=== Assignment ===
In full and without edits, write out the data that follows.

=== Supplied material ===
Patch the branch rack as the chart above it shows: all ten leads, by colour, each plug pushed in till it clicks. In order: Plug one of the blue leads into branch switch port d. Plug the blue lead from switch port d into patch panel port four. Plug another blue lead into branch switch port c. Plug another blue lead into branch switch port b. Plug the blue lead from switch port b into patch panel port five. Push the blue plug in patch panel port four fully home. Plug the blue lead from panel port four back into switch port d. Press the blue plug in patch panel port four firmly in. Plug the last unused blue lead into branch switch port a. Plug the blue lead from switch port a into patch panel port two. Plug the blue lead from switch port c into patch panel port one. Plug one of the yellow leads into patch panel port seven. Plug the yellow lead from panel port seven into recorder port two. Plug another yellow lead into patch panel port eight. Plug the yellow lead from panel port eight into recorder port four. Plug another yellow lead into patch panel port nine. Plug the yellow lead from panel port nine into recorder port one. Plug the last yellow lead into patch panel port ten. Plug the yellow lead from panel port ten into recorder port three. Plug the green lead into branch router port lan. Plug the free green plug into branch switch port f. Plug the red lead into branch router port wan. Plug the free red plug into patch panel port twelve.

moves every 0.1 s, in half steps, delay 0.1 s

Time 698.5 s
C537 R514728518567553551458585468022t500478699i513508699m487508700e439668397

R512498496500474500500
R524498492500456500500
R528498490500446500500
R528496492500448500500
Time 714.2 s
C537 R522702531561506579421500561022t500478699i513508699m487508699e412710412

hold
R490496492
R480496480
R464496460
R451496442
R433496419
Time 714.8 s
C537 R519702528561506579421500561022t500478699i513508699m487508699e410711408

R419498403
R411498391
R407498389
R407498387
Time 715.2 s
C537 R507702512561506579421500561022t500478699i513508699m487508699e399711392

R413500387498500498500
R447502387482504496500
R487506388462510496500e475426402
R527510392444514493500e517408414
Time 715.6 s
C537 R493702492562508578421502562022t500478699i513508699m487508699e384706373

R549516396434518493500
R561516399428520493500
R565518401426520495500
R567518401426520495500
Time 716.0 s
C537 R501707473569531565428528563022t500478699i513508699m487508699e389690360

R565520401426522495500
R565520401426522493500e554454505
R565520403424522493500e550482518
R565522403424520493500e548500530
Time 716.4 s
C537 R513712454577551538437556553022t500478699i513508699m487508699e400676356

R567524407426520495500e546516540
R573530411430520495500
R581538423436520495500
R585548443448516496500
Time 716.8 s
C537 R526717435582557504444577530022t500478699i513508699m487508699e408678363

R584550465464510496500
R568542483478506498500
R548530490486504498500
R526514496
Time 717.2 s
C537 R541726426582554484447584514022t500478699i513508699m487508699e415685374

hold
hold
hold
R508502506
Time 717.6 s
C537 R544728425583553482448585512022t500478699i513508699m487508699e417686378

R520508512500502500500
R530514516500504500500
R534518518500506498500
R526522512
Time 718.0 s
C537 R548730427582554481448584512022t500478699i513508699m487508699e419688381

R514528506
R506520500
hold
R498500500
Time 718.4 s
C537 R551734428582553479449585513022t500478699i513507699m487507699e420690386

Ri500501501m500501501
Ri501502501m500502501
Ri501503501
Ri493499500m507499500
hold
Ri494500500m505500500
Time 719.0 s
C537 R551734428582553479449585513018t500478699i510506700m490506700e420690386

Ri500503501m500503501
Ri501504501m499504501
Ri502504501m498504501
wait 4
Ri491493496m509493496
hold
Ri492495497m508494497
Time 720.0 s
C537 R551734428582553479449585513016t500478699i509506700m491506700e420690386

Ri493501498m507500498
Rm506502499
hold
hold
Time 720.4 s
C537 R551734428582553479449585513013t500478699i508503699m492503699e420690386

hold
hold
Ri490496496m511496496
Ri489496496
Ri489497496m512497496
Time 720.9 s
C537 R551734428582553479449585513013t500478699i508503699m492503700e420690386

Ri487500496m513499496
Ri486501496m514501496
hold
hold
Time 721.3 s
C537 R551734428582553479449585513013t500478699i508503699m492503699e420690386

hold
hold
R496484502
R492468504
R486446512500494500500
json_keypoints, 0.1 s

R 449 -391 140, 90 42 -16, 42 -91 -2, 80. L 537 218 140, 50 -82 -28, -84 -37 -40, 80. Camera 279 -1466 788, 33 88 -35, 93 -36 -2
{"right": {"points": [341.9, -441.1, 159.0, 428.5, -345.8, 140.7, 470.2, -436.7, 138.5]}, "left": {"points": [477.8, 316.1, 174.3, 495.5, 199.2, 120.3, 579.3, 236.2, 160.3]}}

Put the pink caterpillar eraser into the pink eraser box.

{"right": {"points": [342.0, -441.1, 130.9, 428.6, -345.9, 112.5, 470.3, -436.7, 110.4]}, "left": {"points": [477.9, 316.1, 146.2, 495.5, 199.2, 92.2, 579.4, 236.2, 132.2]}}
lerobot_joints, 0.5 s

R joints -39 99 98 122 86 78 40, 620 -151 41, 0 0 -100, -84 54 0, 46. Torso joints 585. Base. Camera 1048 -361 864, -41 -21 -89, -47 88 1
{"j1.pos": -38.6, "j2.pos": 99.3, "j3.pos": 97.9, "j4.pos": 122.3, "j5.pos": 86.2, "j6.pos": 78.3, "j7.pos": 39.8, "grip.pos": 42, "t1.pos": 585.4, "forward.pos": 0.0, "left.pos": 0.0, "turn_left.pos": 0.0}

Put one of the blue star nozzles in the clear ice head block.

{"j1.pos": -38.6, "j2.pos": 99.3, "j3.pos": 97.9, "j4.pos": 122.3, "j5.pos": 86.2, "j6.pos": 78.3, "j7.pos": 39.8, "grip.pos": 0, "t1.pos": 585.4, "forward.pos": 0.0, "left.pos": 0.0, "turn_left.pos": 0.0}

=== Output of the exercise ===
Patch the branch rack as the chart above it shows: all ten leads, by colour, each plug pushed in till it clicks. In order: Plug one of the blue leads into branch switch port d. Plug the blue lead from switch port d into patch panel port four. Plug another blue lead into branch switch port c. Plug another blue lead into branch switch port b. Plug the blue lead from switch port b into patch panel port five. Push the blue plug in patch panel port four fully home. Plug the blue lead from panel port four back into switch port d. Press the blue plug in patch panel port four firmly in. Plug the last unused blue lead into branch switch port a. Plug the blue lead from switch port a into patch panel port two. Plug the blue lead from switch port c into patch panel port one. Plug one of the yellow leads into patch panel port seven. Plug the yellow lead from panel port seven into recorder port two. Plug another yellow lead into patch panel port eight. Plug the yellow lead from panel port eight into recorder port four. Plug another yellow lead into patch panel port nine. Plug the yellow lead from panel port nine into recorder port one. Plug the last yellow lead into patch panel port ten. Plug the yellow lead from panel port ten into recorder port three. Plug the green lead into branch router port lan. Plug the free green plug into branch switch port f. Plug the red lead into branch router port wan. Plug the free red plug into patch panel port twelve.

moves every 0.1 s, in half steps, delay 0.1 s

Time 698.5 s
C537 R514728518567553551458585468022t500478699i513508699m487508700e439668397

R512498496500474500500
R524498492500456500500
R528498490500446500500
R528496492500448500500
Time 714.2 s
C537 R522702531561506579421500561022t500478699i513508699m487508699e412710412

hold
R490496492
R480496480
R464496460
R451496442
R433496419
Time 714.8 s
C537 R519702528561506579421500561022t500478699i513508699m487508699e410711408

R419498403
R411498391
R407498389
R407498387
Time 715.2 s
C537 R507702512561506579421500561022t500478699i513508699m487508699e399711392

R413500387498500498500
R447502387482504496500
R487506388462510496500e475426402
R527510392444514493500e517408414
Time 715.6 s
C537 R493702492562508578421502562022t500478699i513508699m487508699e384706373

R549516396434518493500
R561516399428520493500
R565518401426520495500
R567518401426520495500
Time 716.0 s
C537 R501707473569531565428528563022t500478699i513508699m487508699e389690360

R565520401426522495500
R565520401426522493500e554454505
R565520403424522493500e550482518
R565522403424520493500e548500530
Time 716.4 s
C537 R513712454577551538437556553022t500478699i513508699m487508699e400676356

R567524407426520495500e546516540
R573530411430520495500
R581538423436520495500
R585548443448516496500
Time 716.8 s
C537 R526717435582557504444577530022t500478699i513508699m487508699e408678363

R584550465464510496500
R568542483478506498500
R548530490486504498500
R526514496
Time 717.2 s
C537 R541726426582554484447584514022t500478699i513508699m487508699e415685374

hold
hold
hold
R508502506
Time 717.6 s
C537 R544728425583553482448585512022t500478699i513508699m487508699e417686378

R520508512500502500500
R530514516500504500500
R534518518500506498500
R526522512
Time 718.0 s
C537 R548730427582554481448584512022t500478699i513508699m487508699e419688381

R514528506
R506520500
hold
R498500500
Time 718.4 s
C537 R551734428582553479449585513022t500478699i513507699m487507699e420690386

Ri500501501m500501501
Ri501502501m500502501
Ri501503501
Ri493499500m507499500
hold
Ri494500500m505500500
Time 719.0 s
C537 R551734428582553479449585513018t500478699i510506700m490506700e420690386

Ri500503501m500503501
Ri501504501m499504501
Ri502504501m498504501
wait 4
Ri491493496m509493496
hold
Ri492495497m508494497
Time 720.0 s
C537 R551734428582553479449585513016t500478699i509506700m491506700e420690386

Ri493501498m507500498
Rm506502499
hold
hold
Time 720.4 s
C537 R551734428582553479449585513013t500478699i508503699m492503699e420690386

hold
hold
Ri490496496m511496496
Ri489496496
Ri489497496m512497496
Time 720.9 s
C537 R551734428582553479449585513013t500478699i508503699m492503700e420690386

Ri487500496m513499496
Ri486501496m514501496
hold
hold
Time 721.3 s
C537 R551734428582553479449585513013t500478699i508503699m492503699e420690386

hold
hold
R496484502
R492468504
R486446512500494500500
json_keypoints, 0.1 s

R 449 -391 140, 90 42 -16, 42 -91 -2, 80. L 537 218 140, 50 -82 -28, -84 -37 -40, 80. Camera 279 -1466 788, 33 88 -35, 93 -36 -2
{"right": {"points": [341.9, -441.1, 159.0, 428.5, -345.8, 140.7, 470.2, -436.7, 138.5]}, "left": {"points": [477.8, 316.1, 174.3, 495.5, 199.2, 120.3, 579.3, 236.2, 160.3]}}

Put the pink caterpillar eraser into the pink eraser box.

{"right": {"points": [342.0, -441.1, 130.9, 428.6, -345.9, 112.5, 470.3, -436.7, 110.4]}, "left": {"points": [477.9, 316.1, 146.2, 495.5, 199.2, 92.2, 579.4, 236.2, 132.2]}}
lerobot_joints, 0.5 s

R joints -39 99 98 122 86 78 40, 620 -151 41, 0 0 -100, -84 54 0, 46. Torso joints 585. Base. Camera 1048 -361 864, -41 -21 -89, -47 88 1
{"j1.pos": -38.6, "j2.pos": 99.3, "j3.pos": 97.9, "j4.pos": 122.3, "j5.pos": 86.2, "j6.pos": 78.3, "j7.pos": 39.8, "grip.pos": 42, "t1.pos": 585.4, "forward.pos": 0.0, "left.pos": 0.0, "turn_left.pos": 0.0}

Put one of the blue star nozzles in the clear ice head block.

{"j1.pos": -38.6, "j2.pos": 99.3, "j3.pos": 97.9, "j4.pos": 122.3, "j5.pos": 86.2, "j6.pos": 78.3, "j7.pos": 39.8, "grip.pos": 0, "t1.pos": 585.4, "forward.pos": 0.0, "left.pos": 0.0, "turn_left.pos": 0.0}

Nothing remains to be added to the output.